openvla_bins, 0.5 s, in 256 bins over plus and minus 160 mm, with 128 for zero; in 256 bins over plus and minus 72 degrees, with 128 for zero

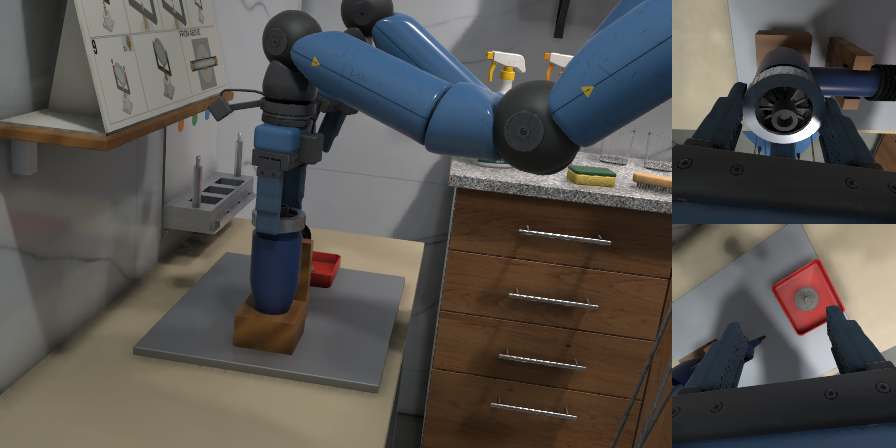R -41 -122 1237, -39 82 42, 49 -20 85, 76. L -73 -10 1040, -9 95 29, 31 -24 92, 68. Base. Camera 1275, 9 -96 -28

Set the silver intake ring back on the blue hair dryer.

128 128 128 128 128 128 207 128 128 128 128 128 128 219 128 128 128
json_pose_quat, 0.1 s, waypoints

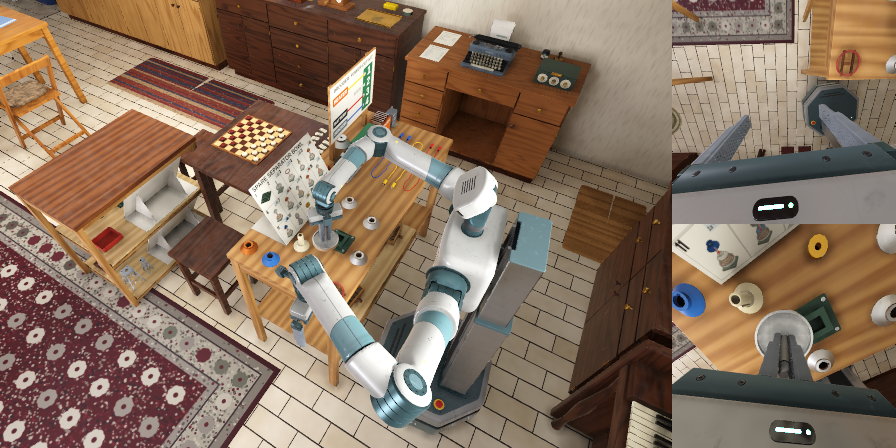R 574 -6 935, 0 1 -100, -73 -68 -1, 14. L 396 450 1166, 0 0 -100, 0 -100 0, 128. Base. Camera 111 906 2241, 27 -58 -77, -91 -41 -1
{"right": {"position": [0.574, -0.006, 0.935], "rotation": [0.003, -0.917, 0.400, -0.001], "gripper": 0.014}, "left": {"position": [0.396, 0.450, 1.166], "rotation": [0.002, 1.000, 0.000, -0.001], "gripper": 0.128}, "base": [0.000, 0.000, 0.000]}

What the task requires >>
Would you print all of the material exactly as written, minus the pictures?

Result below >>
openvla_bins, 0.5 s, in 256 bins over plus and minus 160 mm, with 128 for zero; in 256 bins over plus and minus 72 degrees, with 128 for zero

R -41 -122 1237, -39 82 42, 49 -20 85, 76. L -73 -10 1040, -9 95 29, 31 -24 92, 68. Base. Camera 1275, 9 -96 -28

Set the silver intake ring back on the blue hair dryer.

128 128 128 128 128 128 207 128 128 128 128 128 128 219 128 128 128
json_pose_quat, 0.1 s, waypoints

R 574 -6 935, 0 1 -100, -73 -68 -1, 14. L 396 450 1166, 0 0 -100, 0 -100 0, 128. Base. Camera 111 906 2241, 27 -58 -77, -91 -41 -1
{"right": {"position": [0.574, -0.006, 0.935], "rotation": [0.003, -0.917, 0.400, -0.001], "gripper": 0.014}, "left": {"position": [0.396, 0.450, 1.166], "rotation": [0.002, 1.000, 0.000, -0.001], "gripper": 0.128}, "base": [0.000, 0.000, 0.000]}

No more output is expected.